While the voices got louder in the kitchen, the baby got squirmier and noisier. Lecia finally elbowed me in the head to do something, so I clapped my hand over its sloppy mouth. In the course of this, though, my index finger somehow poked between its lips. For a second I felt a few stubs of tooth in what otherwise seemed like endless slippery curves of gum, the baby’s fat tongue writhing like a slug. Something about my finger in that mouth seemed so grotesque that when the baby set to gnawing on my knuckle like a teething ring, I reached down my free hand and pinched it on the thigh, pinched it with all my might, which amazingly enough, made it fall quiet lying under me. Under the backwash of guilt I instantly felt about having hurt a baby was a deep pleasure at such blatant meanness, the soft flesh giving way between my fingers like Play-Doh.

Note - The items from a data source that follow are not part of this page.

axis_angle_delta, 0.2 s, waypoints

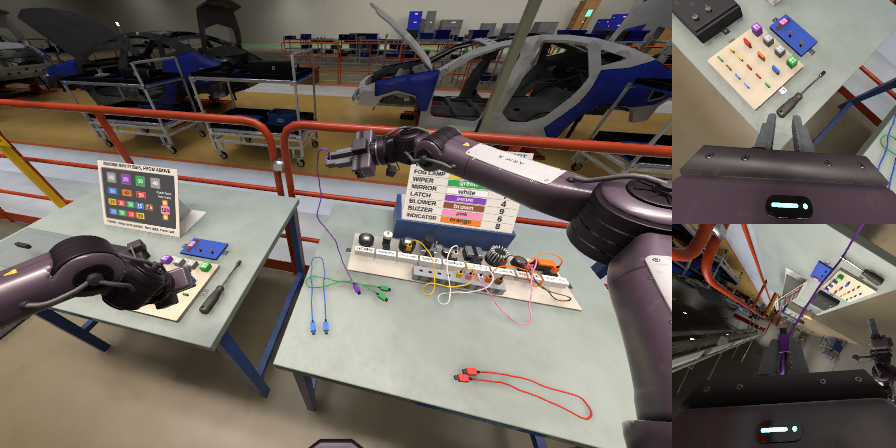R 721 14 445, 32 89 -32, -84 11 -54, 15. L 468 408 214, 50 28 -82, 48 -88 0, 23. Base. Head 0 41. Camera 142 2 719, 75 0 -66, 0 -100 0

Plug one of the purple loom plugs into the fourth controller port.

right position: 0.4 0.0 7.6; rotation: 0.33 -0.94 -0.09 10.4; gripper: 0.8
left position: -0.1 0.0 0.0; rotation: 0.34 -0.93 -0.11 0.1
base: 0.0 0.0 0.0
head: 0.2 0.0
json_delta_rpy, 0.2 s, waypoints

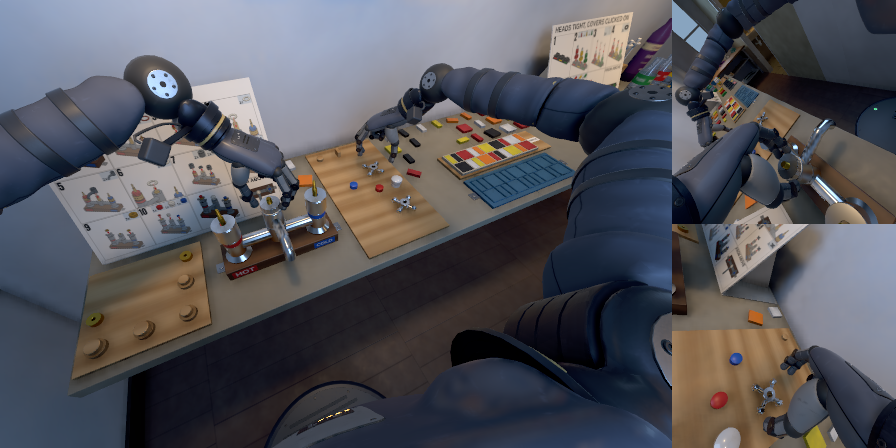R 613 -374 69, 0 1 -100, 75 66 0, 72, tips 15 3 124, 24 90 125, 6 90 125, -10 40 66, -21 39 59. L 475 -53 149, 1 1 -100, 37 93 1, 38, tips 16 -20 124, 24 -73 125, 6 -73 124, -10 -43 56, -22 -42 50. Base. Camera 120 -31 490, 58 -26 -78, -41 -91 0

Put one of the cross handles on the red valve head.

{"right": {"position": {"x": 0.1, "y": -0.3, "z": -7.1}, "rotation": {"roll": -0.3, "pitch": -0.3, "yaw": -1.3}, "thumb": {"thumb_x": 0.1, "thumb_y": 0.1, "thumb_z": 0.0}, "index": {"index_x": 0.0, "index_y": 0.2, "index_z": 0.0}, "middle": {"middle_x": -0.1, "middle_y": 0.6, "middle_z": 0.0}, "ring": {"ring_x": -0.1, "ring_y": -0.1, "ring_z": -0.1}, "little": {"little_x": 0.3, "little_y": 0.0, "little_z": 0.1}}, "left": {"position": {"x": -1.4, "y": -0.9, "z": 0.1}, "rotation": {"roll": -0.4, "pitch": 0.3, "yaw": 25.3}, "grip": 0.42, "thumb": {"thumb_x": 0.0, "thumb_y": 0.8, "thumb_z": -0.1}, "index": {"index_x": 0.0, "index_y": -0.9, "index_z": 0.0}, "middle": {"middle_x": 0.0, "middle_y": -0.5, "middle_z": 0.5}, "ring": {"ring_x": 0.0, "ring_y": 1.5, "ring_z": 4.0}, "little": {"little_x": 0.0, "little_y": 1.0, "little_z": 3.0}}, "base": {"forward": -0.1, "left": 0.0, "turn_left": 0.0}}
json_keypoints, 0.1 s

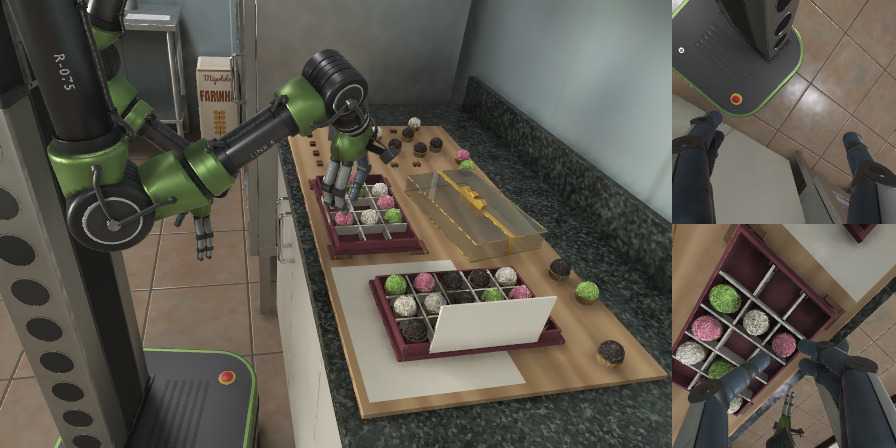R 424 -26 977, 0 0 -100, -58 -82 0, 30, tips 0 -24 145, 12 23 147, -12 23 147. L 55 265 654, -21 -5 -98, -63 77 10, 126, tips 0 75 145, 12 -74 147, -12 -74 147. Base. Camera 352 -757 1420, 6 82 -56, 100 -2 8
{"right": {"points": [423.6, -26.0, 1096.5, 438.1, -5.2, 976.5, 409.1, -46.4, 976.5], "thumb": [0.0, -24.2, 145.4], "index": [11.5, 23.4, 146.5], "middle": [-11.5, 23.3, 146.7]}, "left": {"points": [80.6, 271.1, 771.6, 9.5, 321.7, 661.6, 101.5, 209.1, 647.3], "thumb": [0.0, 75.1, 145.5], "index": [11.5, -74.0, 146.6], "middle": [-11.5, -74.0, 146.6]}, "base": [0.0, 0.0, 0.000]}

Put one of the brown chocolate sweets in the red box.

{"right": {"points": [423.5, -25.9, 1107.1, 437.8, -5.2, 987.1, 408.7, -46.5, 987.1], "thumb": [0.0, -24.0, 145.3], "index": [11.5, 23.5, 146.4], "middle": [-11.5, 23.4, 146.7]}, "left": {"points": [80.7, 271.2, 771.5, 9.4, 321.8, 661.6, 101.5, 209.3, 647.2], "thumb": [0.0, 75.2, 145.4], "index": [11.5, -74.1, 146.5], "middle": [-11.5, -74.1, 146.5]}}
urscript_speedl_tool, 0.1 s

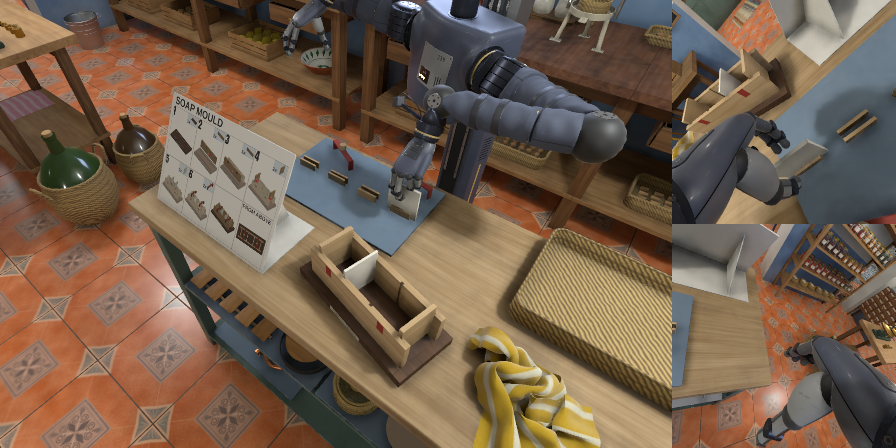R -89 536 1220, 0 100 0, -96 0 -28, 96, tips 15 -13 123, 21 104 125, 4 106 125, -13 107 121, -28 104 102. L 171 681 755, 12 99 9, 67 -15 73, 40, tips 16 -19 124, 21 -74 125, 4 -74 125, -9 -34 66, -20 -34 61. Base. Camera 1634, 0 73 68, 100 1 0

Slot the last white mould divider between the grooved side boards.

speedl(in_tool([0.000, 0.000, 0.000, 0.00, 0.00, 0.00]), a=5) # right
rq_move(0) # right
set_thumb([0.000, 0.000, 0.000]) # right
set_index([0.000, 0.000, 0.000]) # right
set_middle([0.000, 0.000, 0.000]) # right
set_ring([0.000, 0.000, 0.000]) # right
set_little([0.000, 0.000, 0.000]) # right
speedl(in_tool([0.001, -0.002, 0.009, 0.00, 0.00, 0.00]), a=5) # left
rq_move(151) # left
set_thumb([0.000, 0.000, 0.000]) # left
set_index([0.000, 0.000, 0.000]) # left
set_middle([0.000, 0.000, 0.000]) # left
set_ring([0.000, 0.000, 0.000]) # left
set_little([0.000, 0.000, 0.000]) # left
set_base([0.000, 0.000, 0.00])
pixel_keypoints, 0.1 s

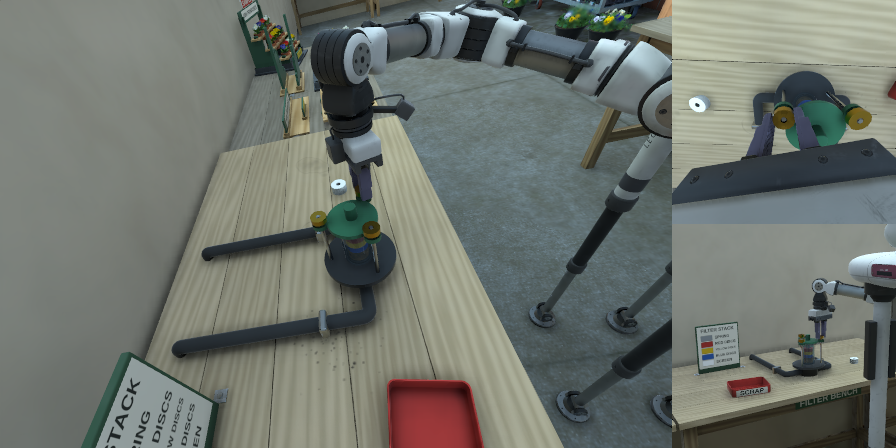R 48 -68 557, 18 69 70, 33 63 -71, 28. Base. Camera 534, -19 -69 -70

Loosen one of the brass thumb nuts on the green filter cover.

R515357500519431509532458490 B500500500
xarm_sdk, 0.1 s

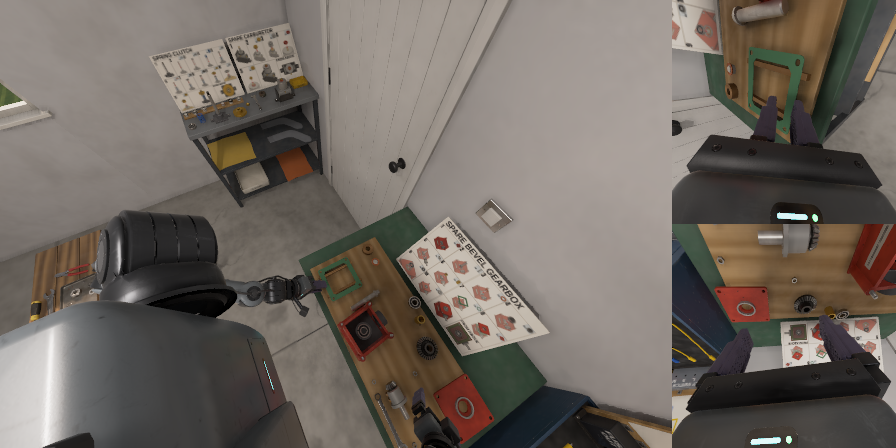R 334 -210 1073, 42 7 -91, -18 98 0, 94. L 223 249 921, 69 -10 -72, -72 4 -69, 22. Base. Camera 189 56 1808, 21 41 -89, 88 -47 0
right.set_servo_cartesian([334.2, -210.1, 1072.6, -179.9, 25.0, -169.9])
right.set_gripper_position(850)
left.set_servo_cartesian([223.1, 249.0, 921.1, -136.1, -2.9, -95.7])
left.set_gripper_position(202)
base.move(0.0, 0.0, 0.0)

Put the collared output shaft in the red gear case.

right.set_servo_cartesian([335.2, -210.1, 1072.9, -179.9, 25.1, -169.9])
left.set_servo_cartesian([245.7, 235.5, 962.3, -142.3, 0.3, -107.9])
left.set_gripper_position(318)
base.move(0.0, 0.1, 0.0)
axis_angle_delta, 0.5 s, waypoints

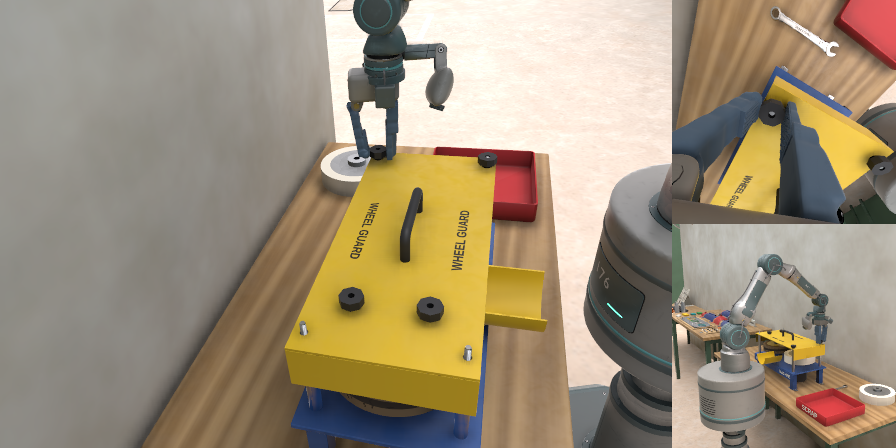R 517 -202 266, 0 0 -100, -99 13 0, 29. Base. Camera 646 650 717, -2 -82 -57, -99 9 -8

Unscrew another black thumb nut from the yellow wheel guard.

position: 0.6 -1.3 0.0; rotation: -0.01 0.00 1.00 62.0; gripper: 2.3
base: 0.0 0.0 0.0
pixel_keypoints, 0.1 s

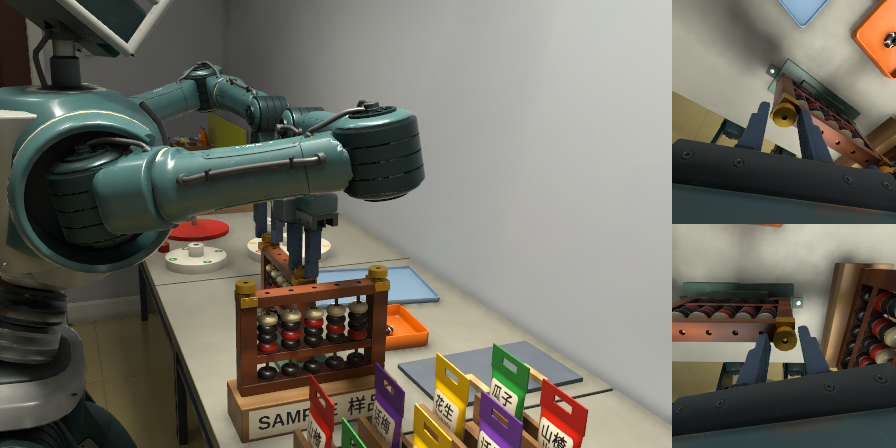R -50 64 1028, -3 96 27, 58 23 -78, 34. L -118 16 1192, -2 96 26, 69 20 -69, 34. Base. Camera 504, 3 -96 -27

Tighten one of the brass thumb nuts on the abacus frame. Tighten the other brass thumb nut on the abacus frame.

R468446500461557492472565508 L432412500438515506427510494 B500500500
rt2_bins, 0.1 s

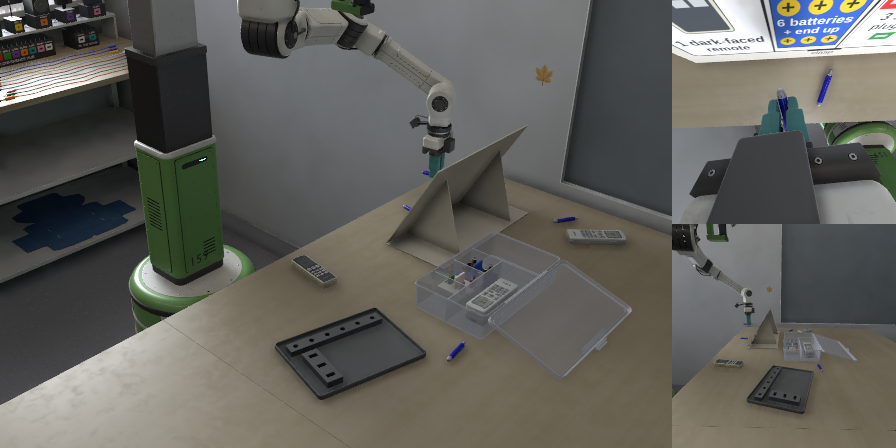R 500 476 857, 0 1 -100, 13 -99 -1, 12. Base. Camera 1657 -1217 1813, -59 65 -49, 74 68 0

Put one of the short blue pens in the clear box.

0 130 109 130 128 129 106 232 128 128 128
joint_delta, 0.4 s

No sooner had I done it than I longed to do it again. I didn’t dare, of course, for fear the baby would start wailing again, instead of just making the low-level sniffle I’d decided was okay.
After what seemed a long time, a tremendous crash came from the kitchen, glass shattering. Footsteps headed down the hall to the front of the house before Purty broke out screaming “Murder, Murder!” Her husband’s car peeled from the drive.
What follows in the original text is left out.